The usual approaches in the literature, as referred above, uses stochastic methods and statistical models and needs at some point a given probability distribution, or a set of distributions. Then is necessary to fit the observations estimating the parameters of the models. Usually, except in ^[6,7], different models must be used to consider different modes of behavior, that is, directed paths, exploratory paths, foraging paths, among other possibilities.

Our model is one of the most simple models found in the literature, which classify and produce complex trajectories. There is one parameter $b\in \left[ -1, 1\right]$, and we have the possibility of modeling the change of behavior with a dependence of the parameter $b$ on the position. It is scale independent, since it can be applied directly from the microscopic scale to the scale of the largest animal in earth. This is obtained through the choice of a scale parameter $\varepsilon$, which represents the largest linear step possible for the particular animal.
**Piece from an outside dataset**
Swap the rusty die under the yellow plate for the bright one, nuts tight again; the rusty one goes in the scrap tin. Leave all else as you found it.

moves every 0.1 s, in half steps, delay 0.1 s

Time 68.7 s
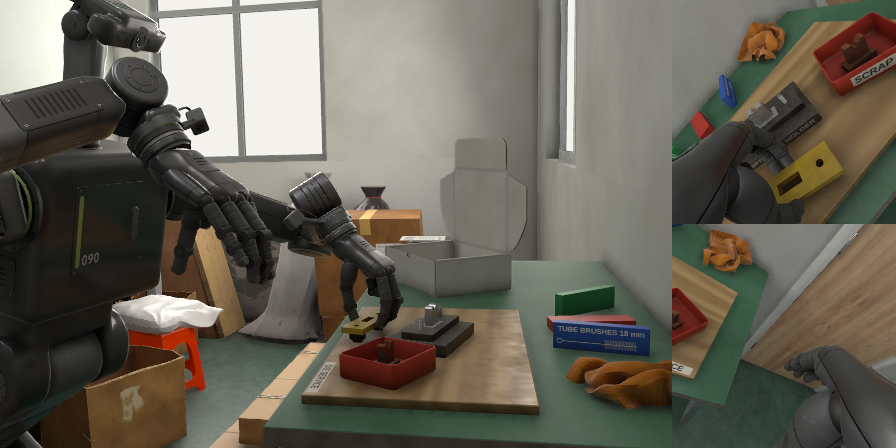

We do not have a fixed probability distribution. We have a whole family of probability distributions, depending only on the chosen parameter $b\in \left[ -1, 1\right]$, or on the kneading invariant. Nevertheless, we do not expect to reproduce exactly a particular observed animal trajectory through our model. The main point here is that from the pattern of an observed trajectory, we expect to identify the number of consecutive steps where the direction is approximately maintained, identify the changes in direction, and the consecutive steps of changing direction, then we can produce a sequence in the referred alphabet $\left\{ L, C, R\right\}$. Next, we may compute the minimal kneading sequence which turns the observed sequence into admissible with respect to the iterated map. In this case, we can compute the topological entropy which characterizes the system and the value of parameter $b$ which realizes the kneading sequence. In this situation, we have the topological entropy characterizing the global trajectories of the animal, and the parameter $b$, which allows simulations of different trajectories of an animal in an equivalent state of the observed one.

Typically, low topological entropy values give direct motion, with very few changes in direction, or regular changes in direction. On the other hand, high topological entropy gives large variation on direction and many different possible patterns of changing direction.

In our model, extreme data arising from an apparently non-typical observed trajectory may not be removed, since we have no fixed probability distribution. In fact, within the same fixed parameter $b$, the choice of the initial condition can lead to apparent strange transient behavior, which usually in the statistical approach must be considered an outlier. In our model the transient behavior is classified and incorporated.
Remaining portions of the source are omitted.